Set debug=True on a Piper to raise exceptions immediately instead of wrapping them. This is useful during development but will hang the interpreter after the error:

p = Piper(Worker(my_func), debug=True)

Dealing with timeouts¶

Timeouts control how long a Piper waits for a result from its NuMap. If a result is not available within the specified time, a PiperError wrapping a TimeoutError is returned.

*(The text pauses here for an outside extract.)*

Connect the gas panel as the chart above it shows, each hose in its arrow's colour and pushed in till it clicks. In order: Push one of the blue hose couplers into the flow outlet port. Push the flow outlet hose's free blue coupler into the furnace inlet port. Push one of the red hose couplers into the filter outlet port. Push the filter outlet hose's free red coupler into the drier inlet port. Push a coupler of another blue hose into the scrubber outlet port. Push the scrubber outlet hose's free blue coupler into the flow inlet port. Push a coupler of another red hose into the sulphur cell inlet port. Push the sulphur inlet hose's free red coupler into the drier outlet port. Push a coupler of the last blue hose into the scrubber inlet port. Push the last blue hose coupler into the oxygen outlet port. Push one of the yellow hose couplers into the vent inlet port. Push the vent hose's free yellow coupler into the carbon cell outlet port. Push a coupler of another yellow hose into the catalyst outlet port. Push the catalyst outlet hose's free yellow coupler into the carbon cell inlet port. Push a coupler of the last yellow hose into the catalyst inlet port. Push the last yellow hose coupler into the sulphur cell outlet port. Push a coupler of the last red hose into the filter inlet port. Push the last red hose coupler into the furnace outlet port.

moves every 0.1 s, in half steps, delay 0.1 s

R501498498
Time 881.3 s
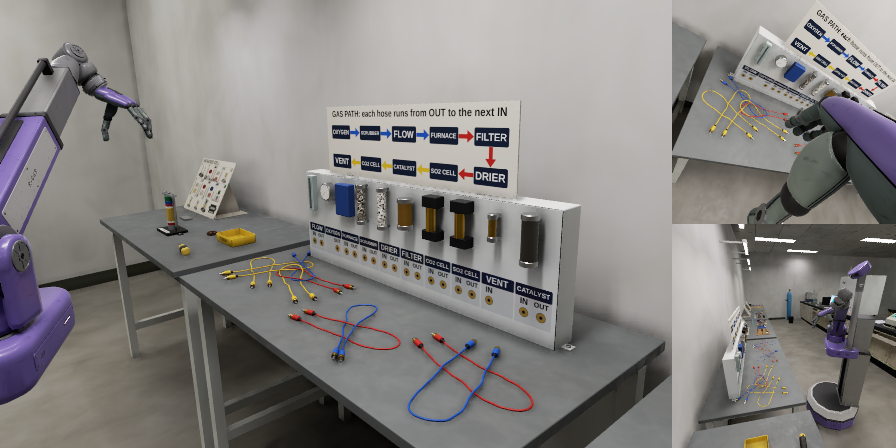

p = Piper(Worker(slow_func), parallel=nmap, timeout=5)

Parameter	Where	Effect
`timeout` on `Piper`	`Piper.__init__`	Seconds to wait per result before returning `PiperError(TimeoutError)`
`skip` on `NuMap`	`NuMap.__init__`	If `True`, timed-out results are skipped; if `False`, retrieval is retried
`timeout` on `Plumber.wait()`	`Plumber.wait`	Seconds to block waiting for pipeline to finish

Warning

Do not specify timeouts for chained tasks within a single NuMap instance. A timeout on an upstream task will cause downstream tasks to deadlock because they depend on the upstream result.

Recommended timeout pattern¶

nmap = NuMap(worker_type='process', worker_num=4, skip=True)
p = Piper(Worker(unreliable_func), parallel=nmap, timeout=30)

With skip=True, timed-out items are dropped and the pipeline continues. Without it, the pipeline retries the same result indefinitely.